After a short time, I came to see another way that I could communicate with See Do. This was when I was doing my cardio exercise at the gym. Apparently, when I was fully engaged in the exercise on the orbital cardio machine I was reaching a semi-meditative state, and from this state I found that I could contact him. It was in one of these sessions that See Do made an unusual effort to explain the dimensions of his, or our, power.

            These sessions were much more casual, and our discourse was more conversational than anything like formal teaching. He was explaining that I could do anything, or make anything I want happen. I expressed some skepticism and he offered a demonstration.

            As background I need to explain that at this time I was interested in the science of geology and earthquakes. So over a couple of weeks I had been keeping tabs on an online earthquake map of California. As part of my usual morning online news and email ritual I’d click a button on a news site that showed a map of recent California-Nevada earthquakes. Out of habit, I was checking the map daily. The map shows quakes that have happened over the last week, the last day, and the last hour. And that morning, I had checked the map just minutes before going down to the gym.

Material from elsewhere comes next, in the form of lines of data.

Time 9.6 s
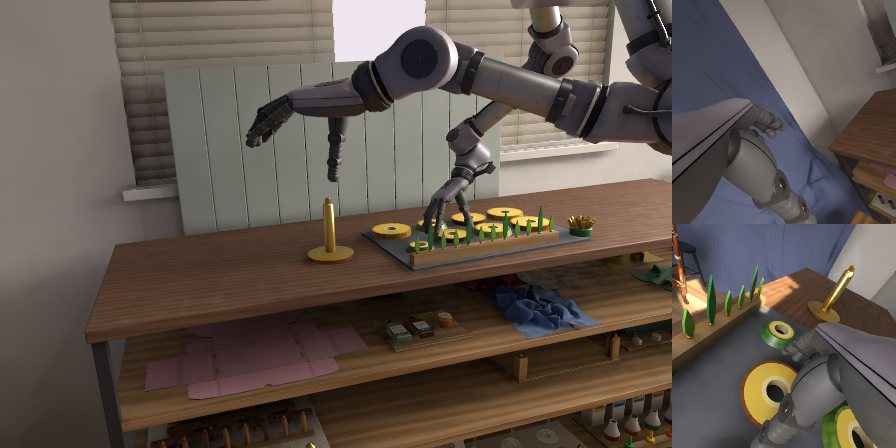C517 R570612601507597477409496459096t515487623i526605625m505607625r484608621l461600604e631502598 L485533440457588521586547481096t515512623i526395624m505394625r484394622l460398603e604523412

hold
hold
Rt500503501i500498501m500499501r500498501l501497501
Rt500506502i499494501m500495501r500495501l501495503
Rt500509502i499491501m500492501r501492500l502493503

            See Do knew this obviously, and calmly asked if I wanted to make an earthquake happen. He was in an oddly light, if not quite flip, tone. I was surprised and initially said with a chuckle “No, I don’t think so,” as this seemed just a little extreme. Then I reconsidered and thought, “Wait, okay, how about this, how about a small earthquake, maybe a two magnitude or even less.” That meant it would be enough to show up on the map but to do no damage. “And I’ll tell you where.” I remembered specifically that when I checked the map that morning there had been no recent quakes at the junction of the San Andreas and the Garlock faults near a place known as Tejon Pass at the southern end of the San Jacquin Valley.

            If you look at a fault map of California, this junction of faults stands out as unusual. Most of the fault lines snake along running roughly parallel to each other. Sometimes they cross or split, but even a casual observer will notice that the intersection at Tejon Pass is unusual. Here the faults cross at nearly 60 degrees. And I knew there hadn’t been any activity at all around there in at least a week.

            I said “Okay, let’s make a small earthquake right there.”

            And See Do simply said “Okay.”

            After a bit more conversation, which I’ll cover later, I ended my cardio session and went back up the elevator to my apartment on the forty-fifth floor. It had been an hour since I was there and I went right to the computer and pulled up the most recent USGS California earthquake map.

            There, at Tejon Pass, at the junction of the San Andreas and Garlock faults were indicated two small magnitude-one quakes. They were each marked by a small red square. The red meaning that they had occurred within the last hour. Each being one-magnitude, if you were there that morning, in those foothills of the Sierra Nevada Mountains, you very well might not have even noticed them.

            Had we, I, he, done this? I can’t dare to answer that for you. To say that what I was looking at gave me chills is an understatement. What are the odds? That over the course of maybe a week that within a random hour one might pick right? I found it pretty remarkable.